Hamilton was born out of wedlock in Charlestown, Nevis. Orphaned as a child, he was taken in by a prosperous merchant. As a precocious young teenager he was sent to New York to pursue his education. Hamilton took an early role as the American Revolutionary War began. In 1777, he became a senior aide to General Washington in running the new Continental Army. After the war, Hamilton was elected as a representative to the Congress of the Confederation from New York. He resigned to practice law, and founded the Bank of New York.
Hamilton was a leader in seeking to replace the weak national government, and led the Annapolis Convention in 1786, which spurred Congress to call a Constitutional Convention in Philadelphia. He helped achieve ratification by writing 51 of the 85 installments of The Federalist Papers, which to this day remain the one of the most important references for Constitutional interpretation.
Hamilton led the Treasury Department as a trusted member of President Washington's first Cabinet. He was a nationalist who emphasized strong central government and successfully argued that the implied powers of the Constitution provided the legal authority to fund the national debt, assume states' debts, and create the government-backed Bank of the United States. These programs were funded primarily by a tariff on imports, and later also by a controversial tax on whiskey. To overcome localism, Hamilton mobilized a nationwide network of friends of the government, especially bankers and businessmen, which became the Federalist Party. A major issue in the emergence of the American two-party system was the Jay Treaty, largely designed by Hamilton in 1794. It established friendly trade relations with Britain, to the chagrin of France and supporters of the French Revolution. Hamilton played a central role in the Federalist party, which dominated national and state politics until it lost the election of 1800 to Jefferson's Democratic-Republican Party.
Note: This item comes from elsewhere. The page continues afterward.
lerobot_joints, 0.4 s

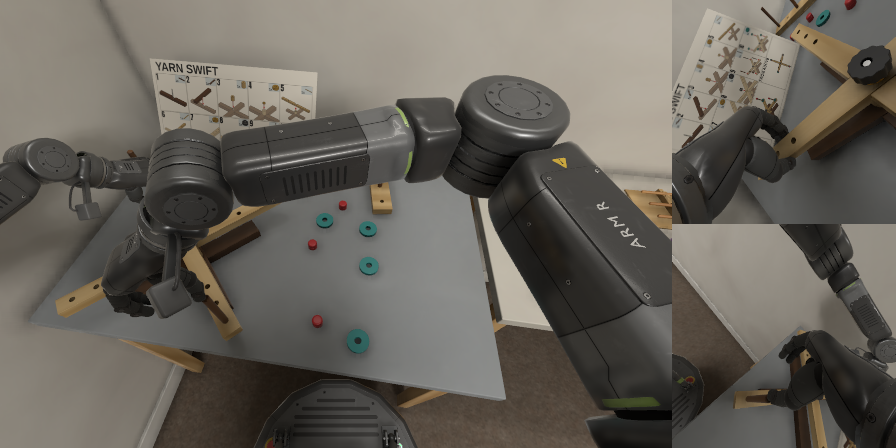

In 1795, he returned to the practice of law in New York. In 1798–99, under President Adams, Hamilton called for mobilization against France and became Commanding General of a newly reconstituted U.S. Army, which he modernized and readied for war. Hamilton's army did not see combat in the Quasi-War, and Hamilton was outraged by Adams' diplomatic avoidance of combat with France. His opposition to Adams' re-election helped cause the Federalist party defeat in 1800. Jefferson and Aaron Burr tied for the presidency in the electoral college in 1801, and Hamilton helped to defeat Burr, whom he found unprincipled, and to elect Jefferson despite philosophical differences.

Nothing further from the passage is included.